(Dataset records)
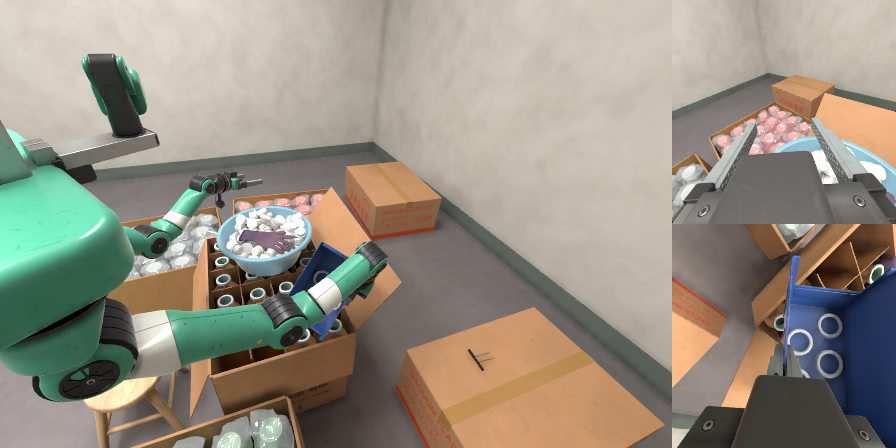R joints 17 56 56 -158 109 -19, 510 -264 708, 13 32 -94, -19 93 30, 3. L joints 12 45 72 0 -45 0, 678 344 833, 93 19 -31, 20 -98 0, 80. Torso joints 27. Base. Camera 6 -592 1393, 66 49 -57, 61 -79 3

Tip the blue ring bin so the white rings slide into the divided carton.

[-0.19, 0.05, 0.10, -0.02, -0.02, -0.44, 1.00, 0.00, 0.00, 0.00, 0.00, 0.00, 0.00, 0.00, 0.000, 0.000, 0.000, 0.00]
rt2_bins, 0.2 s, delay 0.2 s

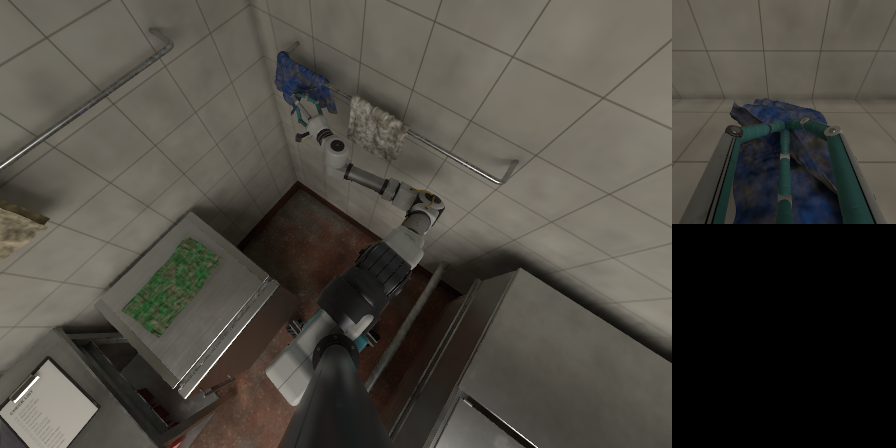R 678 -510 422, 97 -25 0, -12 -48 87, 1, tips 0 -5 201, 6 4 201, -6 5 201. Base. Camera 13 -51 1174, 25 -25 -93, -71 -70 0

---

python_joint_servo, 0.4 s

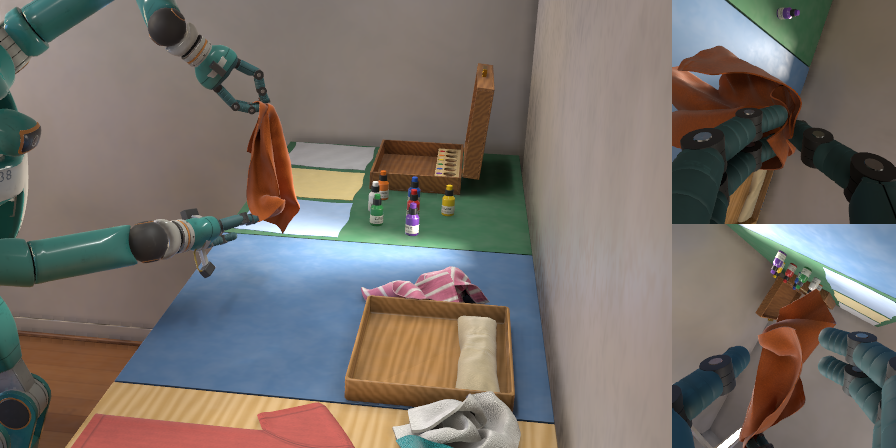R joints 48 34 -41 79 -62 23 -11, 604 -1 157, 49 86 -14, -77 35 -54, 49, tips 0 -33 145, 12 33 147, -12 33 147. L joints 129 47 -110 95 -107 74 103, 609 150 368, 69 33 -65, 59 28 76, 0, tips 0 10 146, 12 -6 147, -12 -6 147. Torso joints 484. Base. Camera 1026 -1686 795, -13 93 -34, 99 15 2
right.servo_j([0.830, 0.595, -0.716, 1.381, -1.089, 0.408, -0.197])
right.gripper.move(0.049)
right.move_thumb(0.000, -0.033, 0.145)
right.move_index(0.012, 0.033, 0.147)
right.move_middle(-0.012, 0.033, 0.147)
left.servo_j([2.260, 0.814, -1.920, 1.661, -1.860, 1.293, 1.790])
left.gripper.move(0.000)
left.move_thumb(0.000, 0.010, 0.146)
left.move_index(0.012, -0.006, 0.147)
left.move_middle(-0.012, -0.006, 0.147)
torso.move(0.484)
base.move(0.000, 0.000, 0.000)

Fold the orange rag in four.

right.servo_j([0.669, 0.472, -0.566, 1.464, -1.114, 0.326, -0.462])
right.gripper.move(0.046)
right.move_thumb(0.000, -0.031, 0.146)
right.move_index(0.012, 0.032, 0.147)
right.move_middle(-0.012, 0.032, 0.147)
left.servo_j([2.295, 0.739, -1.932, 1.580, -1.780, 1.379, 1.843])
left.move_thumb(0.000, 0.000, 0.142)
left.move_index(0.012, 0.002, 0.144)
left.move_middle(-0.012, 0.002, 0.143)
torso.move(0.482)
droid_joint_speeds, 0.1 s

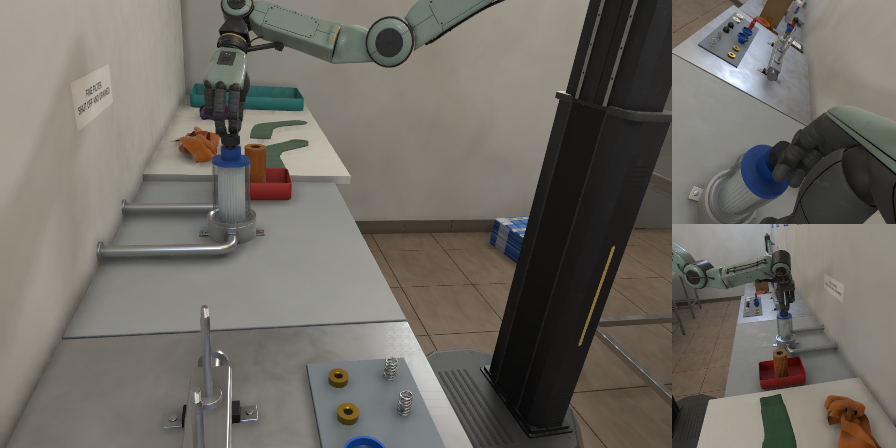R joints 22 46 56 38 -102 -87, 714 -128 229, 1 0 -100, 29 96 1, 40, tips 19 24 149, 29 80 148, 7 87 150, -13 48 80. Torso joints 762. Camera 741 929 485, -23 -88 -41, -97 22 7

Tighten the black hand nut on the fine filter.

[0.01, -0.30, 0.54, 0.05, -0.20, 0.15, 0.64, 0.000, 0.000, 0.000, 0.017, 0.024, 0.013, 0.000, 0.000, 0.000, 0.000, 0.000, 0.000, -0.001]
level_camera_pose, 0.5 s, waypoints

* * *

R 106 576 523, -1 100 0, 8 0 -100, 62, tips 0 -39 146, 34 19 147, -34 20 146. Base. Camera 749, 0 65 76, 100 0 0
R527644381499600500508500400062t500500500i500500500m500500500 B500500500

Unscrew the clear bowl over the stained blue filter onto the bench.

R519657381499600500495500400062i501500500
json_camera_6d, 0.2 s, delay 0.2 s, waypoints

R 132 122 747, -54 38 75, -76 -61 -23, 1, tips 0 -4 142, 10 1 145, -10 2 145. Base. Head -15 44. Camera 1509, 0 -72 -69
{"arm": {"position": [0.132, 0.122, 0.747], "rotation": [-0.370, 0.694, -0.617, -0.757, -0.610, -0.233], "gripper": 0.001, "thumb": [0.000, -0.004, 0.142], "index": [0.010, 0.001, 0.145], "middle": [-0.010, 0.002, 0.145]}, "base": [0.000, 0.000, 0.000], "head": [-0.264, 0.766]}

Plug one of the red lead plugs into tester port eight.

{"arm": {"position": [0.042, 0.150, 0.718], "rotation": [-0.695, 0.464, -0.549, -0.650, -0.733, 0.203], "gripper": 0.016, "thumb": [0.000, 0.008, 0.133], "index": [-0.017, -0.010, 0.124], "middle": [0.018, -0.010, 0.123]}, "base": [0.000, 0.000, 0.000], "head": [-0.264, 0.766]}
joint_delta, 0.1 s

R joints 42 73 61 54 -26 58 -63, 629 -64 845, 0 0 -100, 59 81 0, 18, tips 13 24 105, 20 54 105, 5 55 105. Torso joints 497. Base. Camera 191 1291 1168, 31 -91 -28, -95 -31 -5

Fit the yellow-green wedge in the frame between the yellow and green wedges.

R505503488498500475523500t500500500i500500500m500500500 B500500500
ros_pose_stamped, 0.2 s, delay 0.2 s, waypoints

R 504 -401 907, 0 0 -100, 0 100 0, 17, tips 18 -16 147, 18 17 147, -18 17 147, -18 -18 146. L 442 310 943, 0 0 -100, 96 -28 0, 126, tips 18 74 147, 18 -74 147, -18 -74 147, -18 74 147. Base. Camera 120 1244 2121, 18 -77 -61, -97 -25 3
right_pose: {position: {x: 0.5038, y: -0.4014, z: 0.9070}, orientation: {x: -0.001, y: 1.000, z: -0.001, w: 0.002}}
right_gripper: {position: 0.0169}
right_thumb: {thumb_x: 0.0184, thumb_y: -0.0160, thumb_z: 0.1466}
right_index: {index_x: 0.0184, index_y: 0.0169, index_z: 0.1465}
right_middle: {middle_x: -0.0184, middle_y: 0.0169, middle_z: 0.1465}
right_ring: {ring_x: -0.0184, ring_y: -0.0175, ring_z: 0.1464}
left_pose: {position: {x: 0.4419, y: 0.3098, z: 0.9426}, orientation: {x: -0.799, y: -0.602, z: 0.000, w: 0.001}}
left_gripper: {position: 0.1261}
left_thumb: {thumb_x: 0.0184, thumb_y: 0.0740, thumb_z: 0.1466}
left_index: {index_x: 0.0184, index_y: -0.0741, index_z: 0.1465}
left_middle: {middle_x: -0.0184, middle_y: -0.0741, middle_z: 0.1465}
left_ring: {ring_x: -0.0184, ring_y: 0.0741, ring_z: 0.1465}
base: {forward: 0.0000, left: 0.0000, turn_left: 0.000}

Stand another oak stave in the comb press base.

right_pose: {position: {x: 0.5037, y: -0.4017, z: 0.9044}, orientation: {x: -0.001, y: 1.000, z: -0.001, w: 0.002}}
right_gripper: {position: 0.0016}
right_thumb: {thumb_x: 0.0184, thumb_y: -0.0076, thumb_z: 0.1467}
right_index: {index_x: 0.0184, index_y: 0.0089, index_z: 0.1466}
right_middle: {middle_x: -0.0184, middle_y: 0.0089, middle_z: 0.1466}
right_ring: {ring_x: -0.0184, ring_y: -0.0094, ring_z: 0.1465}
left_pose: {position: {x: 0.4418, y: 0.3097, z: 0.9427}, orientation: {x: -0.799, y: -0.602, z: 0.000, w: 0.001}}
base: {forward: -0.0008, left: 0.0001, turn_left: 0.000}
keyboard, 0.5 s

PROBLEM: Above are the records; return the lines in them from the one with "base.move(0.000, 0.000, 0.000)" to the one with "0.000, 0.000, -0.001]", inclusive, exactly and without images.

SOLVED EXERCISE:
base.move(0.000, 0.000, 0.000)

Fold the orange rag in four.

right.servo_j([0.669, 0.472, -0.566, 1.464, -1.114, 0.326, -0.462])
right.gripper.move(0.046)
right.move_thumb(0.000, -0.031, 0.146)
right.move_index(0.012, 0.032, 0.147)
right.move_middle(-0.012, 0.032, 0.147)
left.servo_j([2.295, 0.739, -1.932, 1.580, -1.780, 1.379, 1.843])
left.move_thumb(0.000, 0.000, 0.142)
left.move_index(0.012, 0.002, 0.144)
left.move_middle(-0.012, 0.002, 0.143)
torso.move(0.482)
droid_joint_speeds, 0.1 s

R joints 22 46 56 38 -102 -87, 714 -128 229, 1 0 -100, 29 96 1, 40, tips 19 24 149, 29 80 148, 7 87 150, -13 48 80. Torso joints 762. Camera 741 929 485, -23 -88 -41, -97 22 7

Tighten the black hand nut on the fine filter.

[0.01, -0.30, 0.54, 0.05, -0.20, 0.15, 0.64, 0.000, 0.000, 0.000, 0.017, 0.024, 0.013, 0.000, 0.000, 0.000, 0.000, 0.000, 0.000, -0.001]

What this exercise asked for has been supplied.